Sunday, July 29, 2007

Bivariate Baseball Plot

Rafe Donahue, a biostatistician at the University of Vanderbilt, has sent me a link to an interactive website that uses the statistical graphic program R to produce a bivariate baseball plot. Devised in collaboration with Tatsuki Koyama, Jeffrey Horner and Cole Beck (as Rafe as pointed out in the comments), it works like this:

The user selects the team and year in which s/he is interested

then goes on to select from: Day of the Week, Opponent Team

Opponent League, Day/Night, Starting Pitcher

(I know readers have seen drop-down menus before, but they are not usually this much fun), Opponent Starting Pitcher, Home/Away, Pitcher with Decision, Opponent Pitcher with Decision, Month, or First/Second Half .

R then produces a bivariate plot displaying the results:

As you'll have noticed from the menus, you can then print out your graphic as a PDF.
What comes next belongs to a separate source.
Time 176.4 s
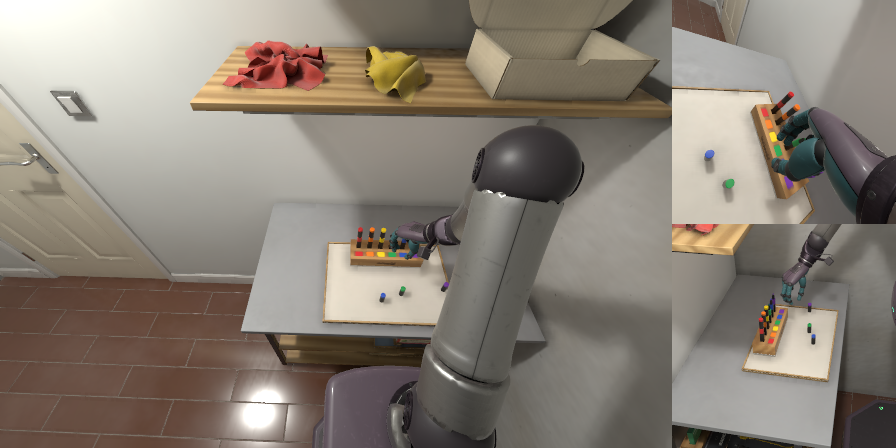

The Baseball Scoreplot blog explains how to read a baseball bivariate score plot, discusses known issues and analyses the graphic Rafe generated for the Astros, with Roger Clemens as starting pitcher

The Astros’ opponents’ marginal distribution (on the left) shows how teams fare against teams that beat them: their average rpg is just over 3.5 rpg compared with nearly 4.5 rpg for the Astros. Where the Astros were held to 1 run 27 times, their opponents were held to 1 or fewer on 42 occasions. Note that Clemens started 2 games that were shutouts and started 11 games where the opponents were held to fewer than 2 runs. He also started a game where the opponents scored 9 runs.
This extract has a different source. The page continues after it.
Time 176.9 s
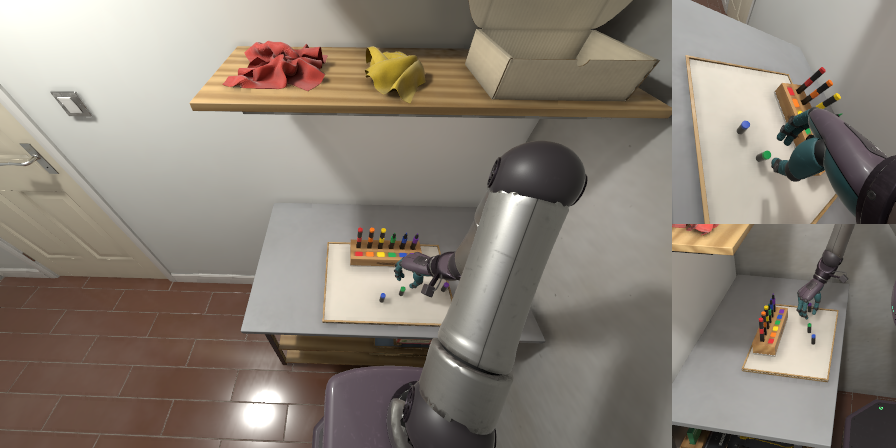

The joint distributions reveals details of Clemens’ abysmal run support. The bottom-left corner of the distribution shows five games which Clemens started in which the Astros lost 1-0, a pitcher’s nightmare. So, of the 11 games that Clemens started and the opponents were held to one run, 5 of those games failed to produce a single Houston run. In fact, Clemens was the only Astros pitcher to start a game in which the team lost 1-0.
(Graphic available on blog.)

We never see this kind of thing in fiction.


rafe donahue said...

An opportunity to make sure that credit gets passed around: the real work-horses on this project are Tatsuki, Jeff, and Cole --- I'm just the idea guy, the one willing to make the trip to SLC and make the presentation sporting a tie.

Tatsuki did 99% of the coding to draw the plots. (There are even more options lurking behind the scenes; we constantly debate which ones we should let rank amateur data displayists control and which we should keep to satisfy our appetite for control and evenutal world domination. [Insert Pinky and The Brain theme here.]) Cole did the majority of the database work, getting the data from infosheet into something that Tatsuki's code could use. And Jeff is responsible for the rapache interface thing (I really have no idea what it does) and the website functionality with the self-adjusting pulldown lists. I just sit back and think about how data should look; they did all the work; they should get more credit. Send them a candy bar.

(Oh, and a subtlety that we Irishmen like to bicker about: my 'Donahue' has an 'a' in the middle instead of an 'o'. I have no idea which way is right, except that that's how it is on my birth certificate...)

Helen DeWitt said...

Rafe. Argh. I do apologise. I have now fixed this omissions and errors in the post (so your comment will not make much sense to latecomers) and in the sidebar.